Perkembangan talkie pertama kali sekitar tahun 1920.

Perpaduan audio dan suara dalam sebuah media komunikasi massa terjadi untuk pertama kalinya dalam perkembangan talkie, sekitar tahun 1920. Kemajuan ini merupakan pembaharuan praktik pembuatan film dan konsepsi sinema dan kemudian televisi, yang telah memberikan gambaran yang jauh lebih kaya., pengalaman kehidupan nyata untuk pertunjukan mereka, yang sampai saat itu tampak lebih teatrikal.

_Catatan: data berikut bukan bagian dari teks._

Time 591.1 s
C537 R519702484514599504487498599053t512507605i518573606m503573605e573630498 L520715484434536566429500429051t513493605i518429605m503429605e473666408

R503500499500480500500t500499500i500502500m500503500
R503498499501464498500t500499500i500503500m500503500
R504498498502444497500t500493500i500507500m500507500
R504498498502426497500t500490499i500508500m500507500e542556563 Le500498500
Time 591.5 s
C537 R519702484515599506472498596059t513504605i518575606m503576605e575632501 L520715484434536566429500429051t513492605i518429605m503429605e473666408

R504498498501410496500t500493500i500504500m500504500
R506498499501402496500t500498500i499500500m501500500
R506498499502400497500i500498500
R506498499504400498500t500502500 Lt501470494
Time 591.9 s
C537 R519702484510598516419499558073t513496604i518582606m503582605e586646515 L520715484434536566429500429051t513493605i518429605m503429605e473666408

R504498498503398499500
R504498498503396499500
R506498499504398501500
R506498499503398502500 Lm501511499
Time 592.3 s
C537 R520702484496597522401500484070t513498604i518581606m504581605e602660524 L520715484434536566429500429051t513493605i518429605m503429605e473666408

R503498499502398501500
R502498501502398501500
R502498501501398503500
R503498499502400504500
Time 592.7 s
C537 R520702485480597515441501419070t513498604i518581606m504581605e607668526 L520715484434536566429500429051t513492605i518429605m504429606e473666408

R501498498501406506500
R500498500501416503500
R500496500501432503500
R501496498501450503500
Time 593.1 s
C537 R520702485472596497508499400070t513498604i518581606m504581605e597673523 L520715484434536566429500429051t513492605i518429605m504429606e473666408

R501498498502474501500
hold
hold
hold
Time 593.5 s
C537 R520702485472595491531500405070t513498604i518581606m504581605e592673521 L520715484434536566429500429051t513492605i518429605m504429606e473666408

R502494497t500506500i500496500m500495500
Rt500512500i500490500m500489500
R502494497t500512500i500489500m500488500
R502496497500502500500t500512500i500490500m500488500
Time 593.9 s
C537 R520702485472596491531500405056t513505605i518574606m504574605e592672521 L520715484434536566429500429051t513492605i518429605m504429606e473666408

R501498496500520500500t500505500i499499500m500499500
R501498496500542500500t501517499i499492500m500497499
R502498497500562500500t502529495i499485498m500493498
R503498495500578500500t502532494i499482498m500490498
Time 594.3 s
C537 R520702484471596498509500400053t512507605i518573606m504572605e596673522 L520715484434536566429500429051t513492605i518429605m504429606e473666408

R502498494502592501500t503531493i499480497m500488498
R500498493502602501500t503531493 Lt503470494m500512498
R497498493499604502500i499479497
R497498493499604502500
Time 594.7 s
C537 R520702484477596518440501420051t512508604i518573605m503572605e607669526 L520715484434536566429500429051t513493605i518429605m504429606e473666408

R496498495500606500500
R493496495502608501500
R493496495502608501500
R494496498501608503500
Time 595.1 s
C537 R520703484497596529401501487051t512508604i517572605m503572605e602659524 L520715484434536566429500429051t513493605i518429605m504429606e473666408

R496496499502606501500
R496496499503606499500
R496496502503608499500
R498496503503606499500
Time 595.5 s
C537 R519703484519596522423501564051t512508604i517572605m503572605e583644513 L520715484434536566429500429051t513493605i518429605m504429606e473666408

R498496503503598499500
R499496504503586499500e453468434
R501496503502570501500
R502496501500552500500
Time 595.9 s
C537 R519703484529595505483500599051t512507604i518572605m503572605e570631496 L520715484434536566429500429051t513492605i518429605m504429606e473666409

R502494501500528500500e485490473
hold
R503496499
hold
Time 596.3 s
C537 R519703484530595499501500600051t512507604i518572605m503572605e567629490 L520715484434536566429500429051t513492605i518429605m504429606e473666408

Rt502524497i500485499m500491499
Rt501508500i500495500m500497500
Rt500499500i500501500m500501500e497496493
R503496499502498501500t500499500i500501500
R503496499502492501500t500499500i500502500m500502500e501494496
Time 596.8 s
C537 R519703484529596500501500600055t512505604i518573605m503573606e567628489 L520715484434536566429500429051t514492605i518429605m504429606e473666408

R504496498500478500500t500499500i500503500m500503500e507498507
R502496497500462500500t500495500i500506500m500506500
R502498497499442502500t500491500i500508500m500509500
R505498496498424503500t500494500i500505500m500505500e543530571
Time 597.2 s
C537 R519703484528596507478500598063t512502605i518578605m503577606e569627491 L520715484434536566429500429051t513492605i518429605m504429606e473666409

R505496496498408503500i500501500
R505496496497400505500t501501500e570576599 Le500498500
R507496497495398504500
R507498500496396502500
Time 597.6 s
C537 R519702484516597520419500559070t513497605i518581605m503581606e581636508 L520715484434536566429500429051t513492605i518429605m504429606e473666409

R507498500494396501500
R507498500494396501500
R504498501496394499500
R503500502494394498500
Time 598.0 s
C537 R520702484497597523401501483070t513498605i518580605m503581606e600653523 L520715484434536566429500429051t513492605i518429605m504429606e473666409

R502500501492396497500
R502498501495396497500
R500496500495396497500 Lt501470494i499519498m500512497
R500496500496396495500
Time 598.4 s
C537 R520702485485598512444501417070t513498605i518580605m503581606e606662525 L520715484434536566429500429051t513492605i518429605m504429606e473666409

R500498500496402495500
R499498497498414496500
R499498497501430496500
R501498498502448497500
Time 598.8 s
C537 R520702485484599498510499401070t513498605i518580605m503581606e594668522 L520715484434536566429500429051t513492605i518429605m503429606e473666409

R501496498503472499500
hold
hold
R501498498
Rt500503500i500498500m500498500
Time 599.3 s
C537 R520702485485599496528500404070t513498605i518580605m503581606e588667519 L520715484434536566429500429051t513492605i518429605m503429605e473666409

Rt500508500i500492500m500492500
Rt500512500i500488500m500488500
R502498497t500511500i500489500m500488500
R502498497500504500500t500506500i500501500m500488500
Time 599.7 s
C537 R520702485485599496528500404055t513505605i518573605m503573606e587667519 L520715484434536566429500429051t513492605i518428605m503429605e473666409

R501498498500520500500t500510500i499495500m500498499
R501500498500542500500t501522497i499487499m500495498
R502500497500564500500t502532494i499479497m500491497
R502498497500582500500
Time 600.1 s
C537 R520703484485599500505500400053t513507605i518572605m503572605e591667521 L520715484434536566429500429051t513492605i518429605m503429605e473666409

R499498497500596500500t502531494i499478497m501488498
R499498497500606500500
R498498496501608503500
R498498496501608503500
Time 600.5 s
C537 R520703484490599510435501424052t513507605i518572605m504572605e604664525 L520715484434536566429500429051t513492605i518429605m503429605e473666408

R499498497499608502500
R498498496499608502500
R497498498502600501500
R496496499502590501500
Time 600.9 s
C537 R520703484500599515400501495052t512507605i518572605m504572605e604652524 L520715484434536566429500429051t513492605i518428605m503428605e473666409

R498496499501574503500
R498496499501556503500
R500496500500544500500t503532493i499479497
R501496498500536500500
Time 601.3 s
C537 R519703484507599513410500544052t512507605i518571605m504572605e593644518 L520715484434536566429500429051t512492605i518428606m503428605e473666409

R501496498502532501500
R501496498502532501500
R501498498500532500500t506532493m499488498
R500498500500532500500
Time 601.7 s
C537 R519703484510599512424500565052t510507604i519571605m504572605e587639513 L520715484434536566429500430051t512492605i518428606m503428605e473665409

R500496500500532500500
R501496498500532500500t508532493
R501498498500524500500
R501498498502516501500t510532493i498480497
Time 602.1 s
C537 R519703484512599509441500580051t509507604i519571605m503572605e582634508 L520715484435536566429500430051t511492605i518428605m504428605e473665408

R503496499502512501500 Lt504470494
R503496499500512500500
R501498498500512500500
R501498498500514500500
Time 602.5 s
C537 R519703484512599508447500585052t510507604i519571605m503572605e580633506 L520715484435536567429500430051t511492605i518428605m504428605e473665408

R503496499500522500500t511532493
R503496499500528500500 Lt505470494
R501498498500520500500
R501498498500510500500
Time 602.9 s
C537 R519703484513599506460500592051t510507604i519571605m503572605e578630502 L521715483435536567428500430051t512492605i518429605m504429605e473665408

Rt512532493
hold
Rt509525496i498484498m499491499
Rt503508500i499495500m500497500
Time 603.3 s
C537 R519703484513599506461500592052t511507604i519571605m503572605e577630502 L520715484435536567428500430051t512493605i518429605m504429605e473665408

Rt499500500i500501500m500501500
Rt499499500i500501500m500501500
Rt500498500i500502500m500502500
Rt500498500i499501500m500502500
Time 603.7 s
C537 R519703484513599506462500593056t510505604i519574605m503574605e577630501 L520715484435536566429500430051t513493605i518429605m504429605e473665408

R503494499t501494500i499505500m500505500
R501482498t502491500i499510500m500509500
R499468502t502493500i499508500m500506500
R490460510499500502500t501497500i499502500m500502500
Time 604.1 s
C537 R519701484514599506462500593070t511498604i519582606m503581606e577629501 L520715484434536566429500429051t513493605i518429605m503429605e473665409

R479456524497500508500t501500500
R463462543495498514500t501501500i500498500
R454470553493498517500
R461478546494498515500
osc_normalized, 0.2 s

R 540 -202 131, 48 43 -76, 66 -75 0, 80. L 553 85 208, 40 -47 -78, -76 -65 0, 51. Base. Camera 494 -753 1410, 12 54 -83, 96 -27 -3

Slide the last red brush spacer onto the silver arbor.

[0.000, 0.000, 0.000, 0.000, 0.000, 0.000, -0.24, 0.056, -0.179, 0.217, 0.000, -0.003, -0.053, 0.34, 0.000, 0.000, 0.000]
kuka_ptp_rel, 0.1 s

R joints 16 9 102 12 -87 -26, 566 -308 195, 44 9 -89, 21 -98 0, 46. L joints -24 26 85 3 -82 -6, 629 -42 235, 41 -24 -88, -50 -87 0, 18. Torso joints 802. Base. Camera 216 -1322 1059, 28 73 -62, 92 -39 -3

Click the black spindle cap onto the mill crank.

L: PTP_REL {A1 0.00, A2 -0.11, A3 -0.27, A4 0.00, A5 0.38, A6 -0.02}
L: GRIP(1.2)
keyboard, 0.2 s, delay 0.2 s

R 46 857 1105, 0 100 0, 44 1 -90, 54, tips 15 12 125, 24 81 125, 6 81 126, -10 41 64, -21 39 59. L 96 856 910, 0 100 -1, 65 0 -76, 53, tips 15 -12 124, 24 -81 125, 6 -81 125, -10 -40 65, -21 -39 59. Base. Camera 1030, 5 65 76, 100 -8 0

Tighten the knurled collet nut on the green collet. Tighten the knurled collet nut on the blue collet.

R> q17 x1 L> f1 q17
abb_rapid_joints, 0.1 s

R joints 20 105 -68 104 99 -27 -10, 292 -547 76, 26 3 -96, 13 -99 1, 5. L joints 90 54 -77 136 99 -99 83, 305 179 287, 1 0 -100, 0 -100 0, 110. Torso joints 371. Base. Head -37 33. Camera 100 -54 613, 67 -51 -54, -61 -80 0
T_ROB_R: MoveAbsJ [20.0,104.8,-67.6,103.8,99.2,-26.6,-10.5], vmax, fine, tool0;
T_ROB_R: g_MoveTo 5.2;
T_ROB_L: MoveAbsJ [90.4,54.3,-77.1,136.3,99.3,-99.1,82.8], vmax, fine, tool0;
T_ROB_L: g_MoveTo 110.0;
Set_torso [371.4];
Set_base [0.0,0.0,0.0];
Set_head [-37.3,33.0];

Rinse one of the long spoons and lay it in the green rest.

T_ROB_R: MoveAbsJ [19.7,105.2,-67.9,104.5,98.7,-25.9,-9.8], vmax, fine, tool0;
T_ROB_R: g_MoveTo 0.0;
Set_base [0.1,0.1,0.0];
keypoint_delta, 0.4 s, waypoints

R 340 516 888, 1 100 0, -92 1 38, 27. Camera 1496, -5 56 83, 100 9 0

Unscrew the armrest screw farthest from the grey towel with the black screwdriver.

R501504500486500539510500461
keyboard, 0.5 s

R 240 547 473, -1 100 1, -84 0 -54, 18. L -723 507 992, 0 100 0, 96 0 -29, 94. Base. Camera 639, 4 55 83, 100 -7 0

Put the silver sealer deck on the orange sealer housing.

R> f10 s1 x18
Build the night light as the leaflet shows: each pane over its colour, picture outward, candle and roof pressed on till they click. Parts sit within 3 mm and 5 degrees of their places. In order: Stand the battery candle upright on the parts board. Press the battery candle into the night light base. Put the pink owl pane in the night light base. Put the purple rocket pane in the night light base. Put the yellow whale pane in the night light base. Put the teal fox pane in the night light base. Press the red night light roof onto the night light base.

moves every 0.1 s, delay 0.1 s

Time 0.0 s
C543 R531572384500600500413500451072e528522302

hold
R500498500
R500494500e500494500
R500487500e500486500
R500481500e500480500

Dengan demikian, kedatangan teknologi informasi baru dan terutama Internet dan format video digital yang berbeda, berarti perubahan yang lebih besar, di mana unsur-unsur yang sangat mirip dengan kehidupan nyata ini dapat dimanipulasi dan diintervensi untuk menghasilkan efek visual dan pendengaran yang mengejutkan, seperti itu. kita nikmati hari ini di bioskop fiksi.

Selain itu, popularitas jaringan virtual memungkinkan peredaran besar-besaran konten audiovisual, sampai-sampai setiap pengguna dengan ponsel yang dilengkapi kamera dapat merekam peristiwa audiovisual dan membagikannya kepada publik, atau bahkan berkomunikasi dengan kerabat jauh secara real time. mampu melihat dan mendengar mereka melintasi jarak yang sangat jauh.